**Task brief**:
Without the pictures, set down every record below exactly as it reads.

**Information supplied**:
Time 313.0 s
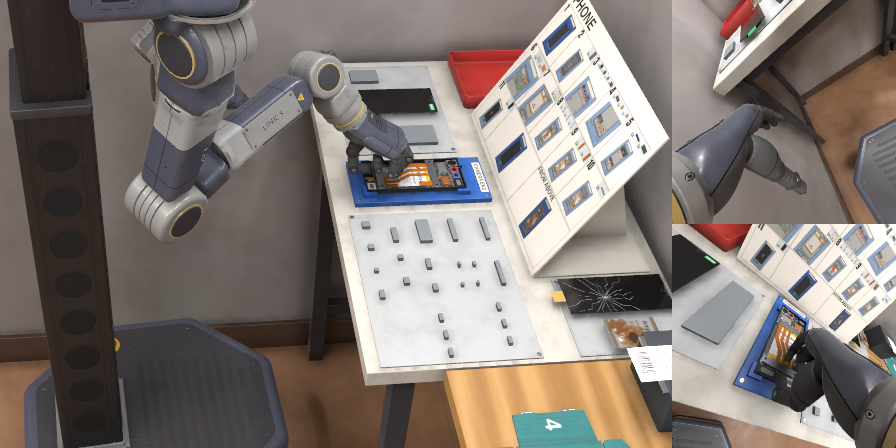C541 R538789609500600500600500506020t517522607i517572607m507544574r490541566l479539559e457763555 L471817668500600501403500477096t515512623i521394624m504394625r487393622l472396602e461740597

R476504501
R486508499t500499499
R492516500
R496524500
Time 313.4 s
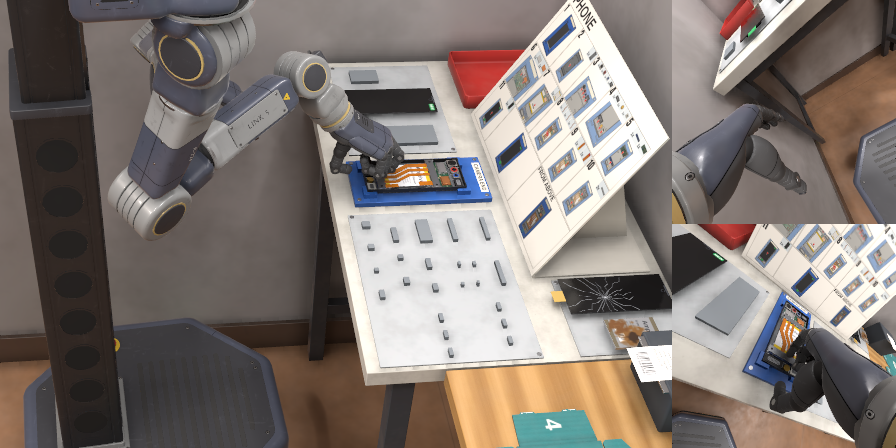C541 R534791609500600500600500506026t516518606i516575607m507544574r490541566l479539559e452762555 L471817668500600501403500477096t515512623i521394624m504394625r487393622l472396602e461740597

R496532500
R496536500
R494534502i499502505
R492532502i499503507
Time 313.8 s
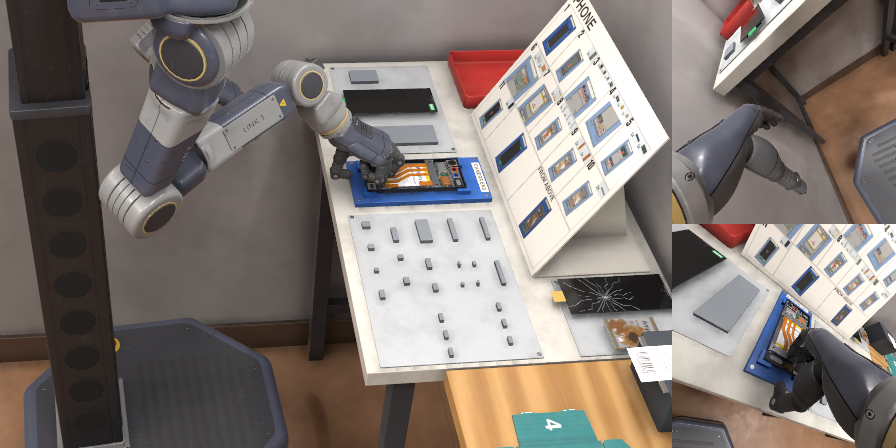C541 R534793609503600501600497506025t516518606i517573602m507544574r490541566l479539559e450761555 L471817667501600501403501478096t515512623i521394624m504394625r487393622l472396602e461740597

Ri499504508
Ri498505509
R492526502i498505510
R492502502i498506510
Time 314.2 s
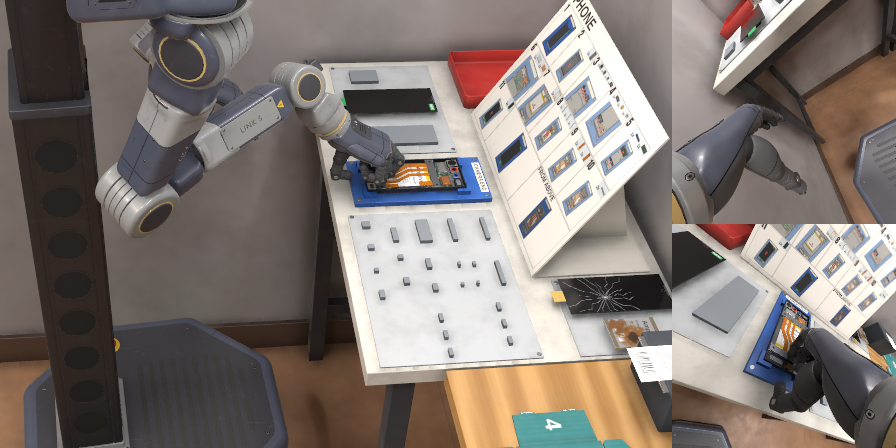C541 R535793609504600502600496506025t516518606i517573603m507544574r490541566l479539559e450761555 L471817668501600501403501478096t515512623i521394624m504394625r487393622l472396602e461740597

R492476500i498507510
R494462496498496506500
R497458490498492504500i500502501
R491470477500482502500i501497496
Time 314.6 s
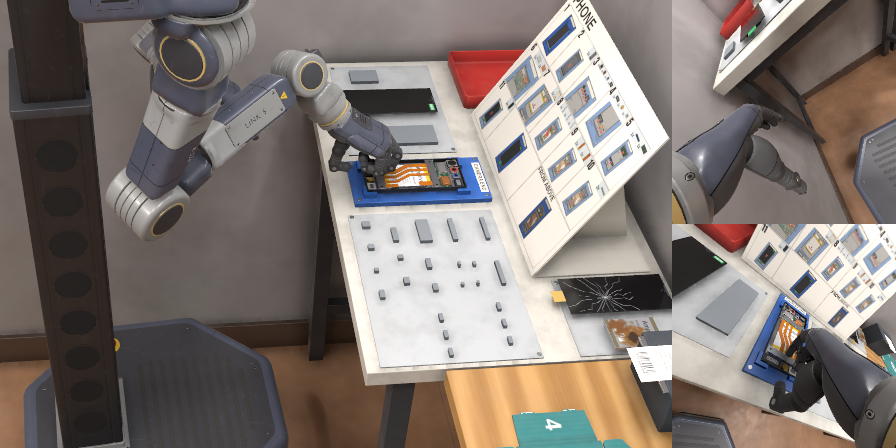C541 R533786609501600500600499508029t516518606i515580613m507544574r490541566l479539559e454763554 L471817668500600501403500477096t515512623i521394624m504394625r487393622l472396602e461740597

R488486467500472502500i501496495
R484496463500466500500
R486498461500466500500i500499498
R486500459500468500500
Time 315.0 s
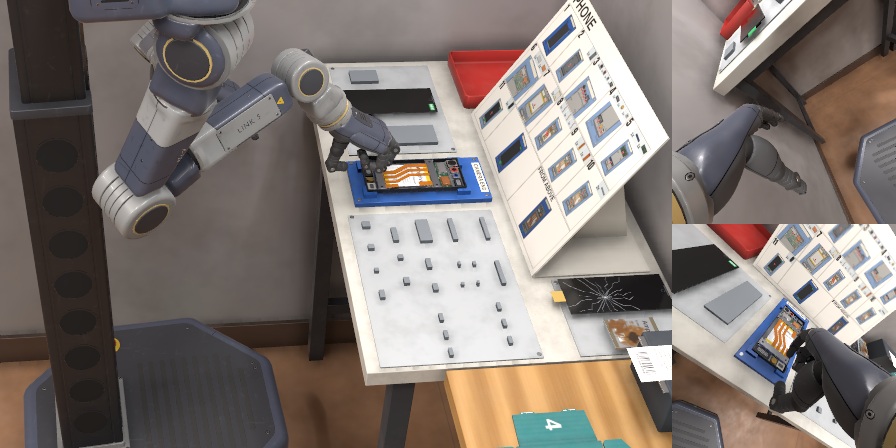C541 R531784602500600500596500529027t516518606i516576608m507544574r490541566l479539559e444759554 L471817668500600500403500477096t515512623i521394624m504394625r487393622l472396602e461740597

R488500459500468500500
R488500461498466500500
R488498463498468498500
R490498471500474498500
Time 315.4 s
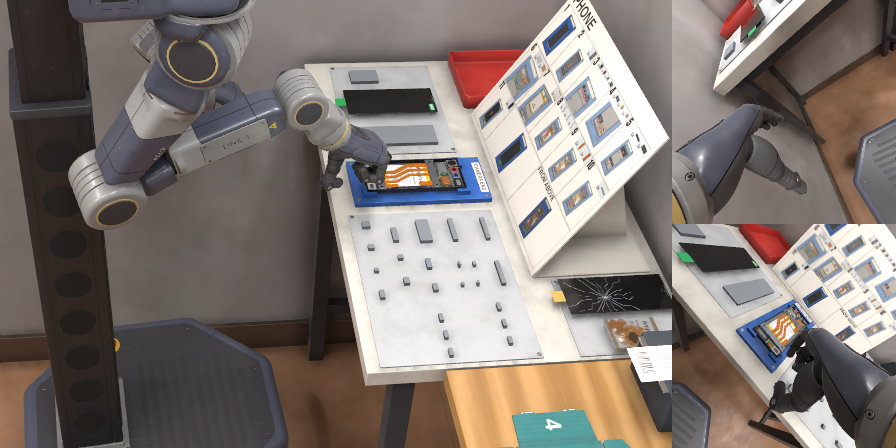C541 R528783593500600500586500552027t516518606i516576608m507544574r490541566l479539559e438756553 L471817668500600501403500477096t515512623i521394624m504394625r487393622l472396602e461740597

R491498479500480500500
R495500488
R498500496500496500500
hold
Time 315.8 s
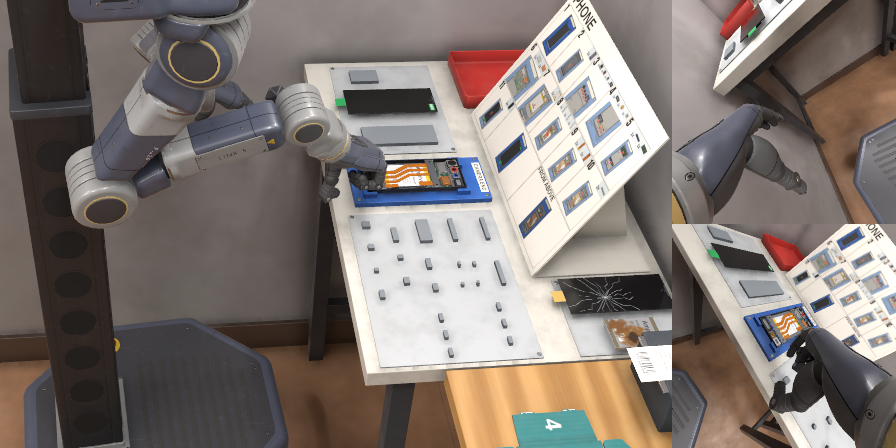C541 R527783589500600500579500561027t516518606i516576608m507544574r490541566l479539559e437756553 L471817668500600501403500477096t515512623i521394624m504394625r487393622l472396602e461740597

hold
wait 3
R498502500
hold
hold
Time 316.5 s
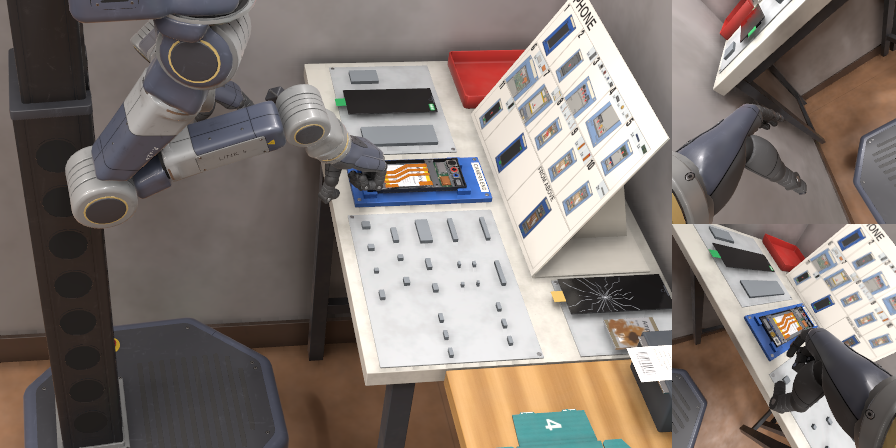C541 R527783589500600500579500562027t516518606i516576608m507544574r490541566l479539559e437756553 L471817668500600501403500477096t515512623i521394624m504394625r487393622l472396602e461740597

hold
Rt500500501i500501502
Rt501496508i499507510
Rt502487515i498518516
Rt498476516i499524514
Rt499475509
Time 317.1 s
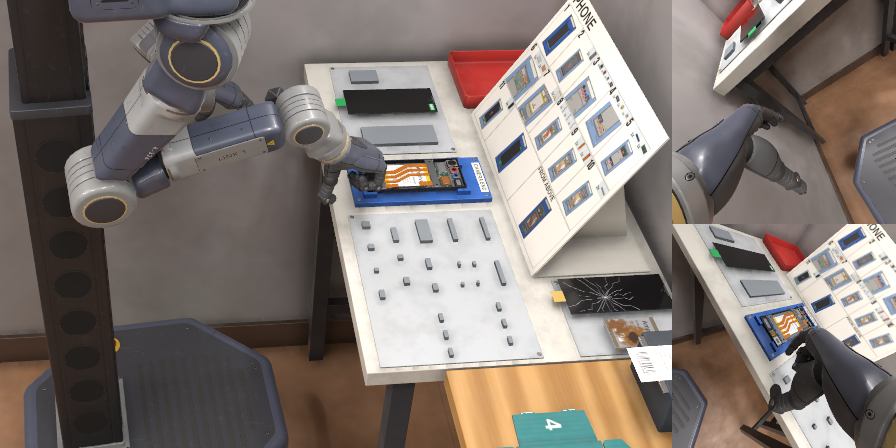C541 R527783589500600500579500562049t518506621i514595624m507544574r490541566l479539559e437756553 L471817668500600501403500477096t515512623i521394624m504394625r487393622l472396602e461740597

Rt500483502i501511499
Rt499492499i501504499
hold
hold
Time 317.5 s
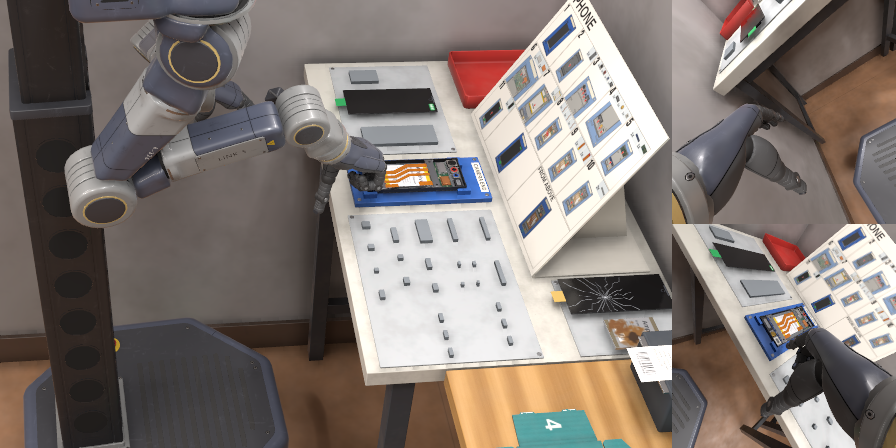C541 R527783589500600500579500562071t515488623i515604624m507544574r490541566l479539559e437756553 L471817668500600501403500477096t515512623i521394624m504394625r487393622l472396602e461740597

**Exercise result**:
Time 313.0 s
C541 R538789609500600500600500506020t517522607i517572607m507544574r490541566l479539559e457763555 L471817668500600501403500477096t515512623i521394624m504394625r487393622l472396602e461740597

R476504501
R486508499t500499499
R492516500
R496524500
Time 313.4 s
C541 R534791609500600500600500506026t516518606i516575607m507544574r490541566l479539559e452762555 L471817668500600501403500477096t515512623i521394624m504394625r487393622l472396602e461740597

R496532500
R496536500
R494534502i499502505
R492532502i499503507
Time 313.8 s
C541 R534793609503600501600497506025t516518606i517573602m507544574r490541566l479539559e450761555 L471817667501600501403501478096t515512623i521394624m504394625r487393622l472396602e461740597

Ri499504508
Ri498505509
R492526502i498505510
R492502502i498506510
Time 314.2 s
C541 R535793609504600502600496506025t516518606i517573603m507544574r490541566l479539559e450761555 L471817668501600501403501478096t515512623i521394624m504394625r487393622l472396602e461740597

R492476500i498507510
R494462496498496506500
R497458490498492504500i500502501
R491470477500482502500i501497496
Time 314.6 s
C541 R533786609501600500600499508029t516518606i515580613m507544574r490541566l479539559e454763554 L471817668500600501403500477096t515512623i521394624m504394625r487393622l472396602e461740597

R488486467500472502500i501496495
R484496463500466500500
R486498461500466500500i500499498
R486500459500468500500
Time 315.0 s
C541 R531784602500600500596500529027t516518606i516576608m507544574r490541566l479539559e444759554 L471817668500600500403500477096t515512623i521394624m504394625r487393622l472396602e461740597

R488500459500468500500
R488500461498466500500
R488498463498468498500
R490498471500474498500
Time 315.4 s
C541 R528783593500600500586500552027t516518606i516576608m507544574r490541566l479539559e438756553 L471817668500600501403500477096t515512623i521394624m504394625r487393622l472396602e461740597

R491498479500480500500
R495500488
R498500496500496500500
hold
Time 315.8 s
C541 R527783589500600500579500561027t516518606i516576608m507544574r490541566l479539559e437756553 L471817668500600501403500477096t515512623i521394624m504394625r487393622l472396602e461740597

hold
wait 3
R498502500
hold
hold
Time 316.5 s
C541 R527783589500600500579500562027t516518606i516576608m507544574r490541566l479539559e437756553 L471817668500600501403500477096t515512623i521394624m504394625r487393622l472396602e461740597

hold
Rt500500501i500501502
Rt501496508i499507510
Rt502487515i498518516
Rt498476516i499524514
Rt499475509
Time 317.1 s
C541 R527783589500600500579500562049t518506621i514595624m507544574r490541566l479539559e437756553 L471817668500600501403500477096t515512623i521394624m504394625r487393622l472396602e461740597

Rt500483502i501511499
Rt499492499i501504499
hold
hold
Time 317.5 s
C541 R527783589500600500579500562071t515488623i515604624m507544574r490541566l479539559e437756553 L471817668500600501403500477096t515512623i521394624m504394625r487393622l472396602e461740597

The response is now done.